2010年も販売は好調で、1月と2月の合計販売台数は前年同期の倍に当たる800台となりました。また、今年は新型Eクラスの発売によるいっそうの販売拡大も期待でき、市場シェアの獲得と2ケタ成長の達成を目指しています。なお、インド国内での昨年のメルセデス・ベンツの販売台数は3,200台以上となりました。
 
ダイムラー・トラック
 
BRICs諸国(ブラジル、ロシア、インド、中国)では商用車需要にとくに大きな伸びが期待されることから、ダイムラー・トラックではインドを将来の主要市場の1つと考えています。ダイムラー・インディア・コマーシャルビークル社(DICV)では2010年初め、ふそうブランドの商用車マーケティング事業を引き継ぎ、20101月、初めてのふそう車をインドのお客様へ販売しました。
 
ダイムラー・トラックにとって、インドは急成長市場であるだけでなく、まったく新しい世代の商用車を生み出すカギとなる市場でもあります。
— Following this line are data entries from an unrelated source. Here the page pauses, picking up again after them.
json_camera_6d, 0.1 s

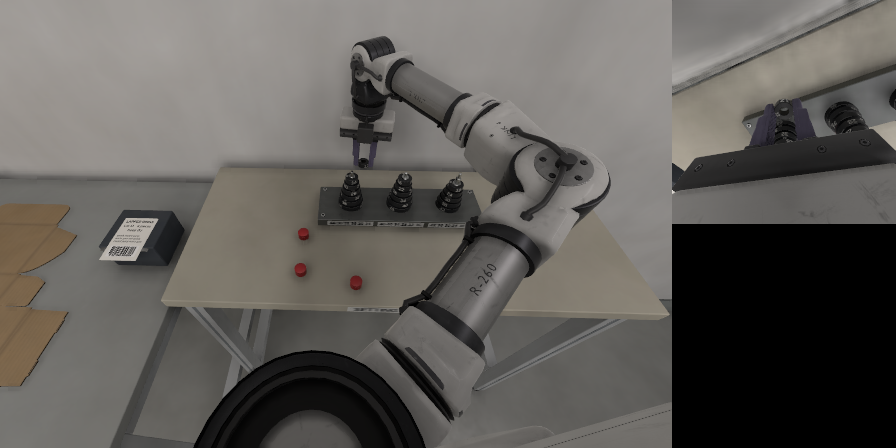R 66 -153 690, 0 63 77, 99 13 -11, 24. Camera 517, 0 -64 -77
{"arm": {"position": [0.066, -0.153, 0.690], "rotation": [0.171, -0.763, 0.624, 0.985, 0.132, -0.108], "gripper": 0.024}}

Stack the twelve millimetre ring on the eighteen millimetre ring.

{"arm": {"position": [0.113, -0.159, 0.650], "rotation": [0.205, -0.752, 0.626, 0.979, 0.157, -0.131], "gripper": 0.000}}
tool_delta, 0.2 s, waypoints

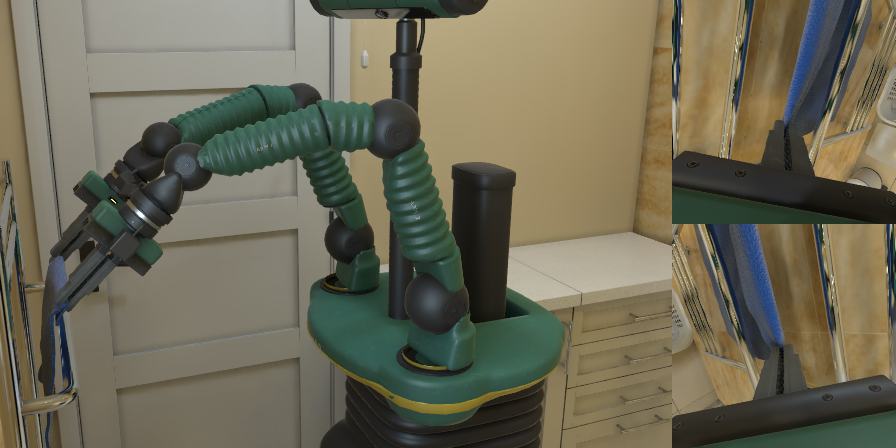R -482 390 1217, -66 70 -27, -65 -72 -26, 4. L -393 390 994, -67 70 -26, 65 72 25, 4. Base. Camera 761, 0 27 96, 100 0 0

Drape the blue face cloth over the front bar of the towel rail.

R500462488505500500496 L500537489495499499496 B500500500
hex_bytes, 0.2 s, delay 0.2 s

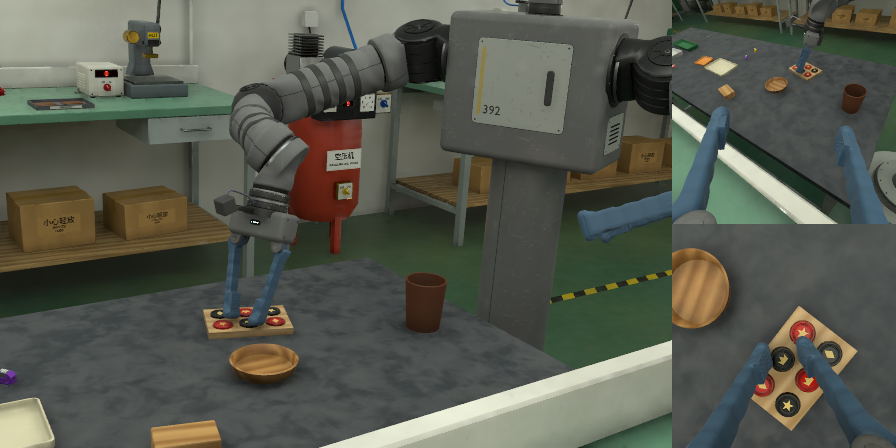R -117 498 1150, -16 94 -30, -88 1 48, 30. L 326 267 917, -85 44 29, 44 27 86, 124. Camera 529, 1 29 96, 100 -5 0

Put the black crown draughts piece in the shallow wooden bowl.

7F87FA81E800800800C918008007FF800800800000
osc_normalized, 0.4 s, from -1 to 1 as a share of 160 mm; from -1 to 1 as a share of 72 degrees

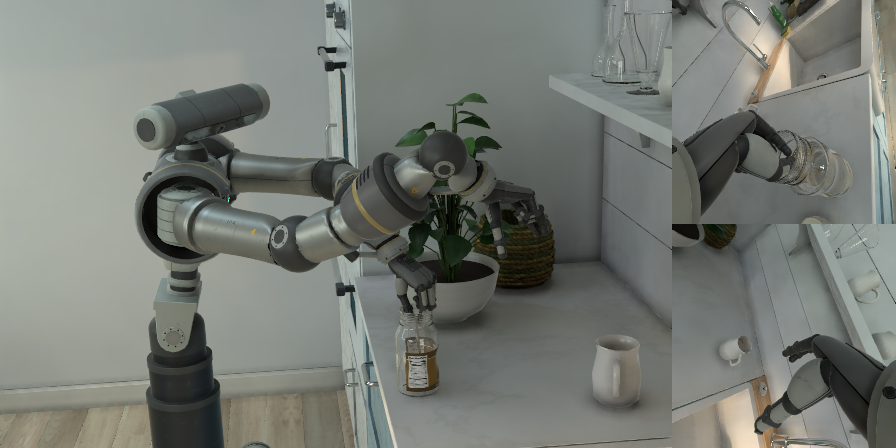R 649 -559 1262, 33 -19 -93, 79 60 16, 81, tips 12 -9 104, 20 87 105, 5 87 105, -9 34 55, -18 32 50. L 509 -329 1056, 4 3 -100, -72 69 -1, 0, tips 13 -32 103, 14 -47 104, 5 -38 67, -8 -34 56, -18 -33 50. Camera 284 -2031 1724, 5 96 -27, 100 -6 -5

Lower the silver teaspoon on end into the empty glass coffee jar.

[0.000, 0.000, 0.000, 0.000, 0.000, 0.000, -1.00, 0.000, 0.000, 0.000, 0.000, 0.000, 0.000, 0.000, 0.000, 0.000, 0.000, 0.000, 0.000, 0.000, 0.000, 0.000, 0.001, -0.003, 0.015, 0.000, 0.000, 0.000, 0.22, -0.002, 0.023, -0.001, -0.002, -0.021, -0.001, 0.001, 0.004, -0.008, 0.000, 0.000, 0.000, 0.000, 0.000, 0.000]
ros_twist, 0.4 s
このことから2009年には、生産子会社としてダイムラー・インディア・コマーシャルビークル社(DICV)を設立、現在インド南東部のチェンナイで新工場の建設を進めています。この新工場はまず新ブランドによるインド国内向け小型、中型、大型商用車量販車種の生産を2012年よりスタートし、その後、他の新興市場向け輸出車種の生産に入る計画です。ダイムラーではこうした乗用車および商用車事業に加え、1996年、ダイムラーの拠点としてドイツ国外で最大規模を誇る研究開発センターをバンガロールに設立しました。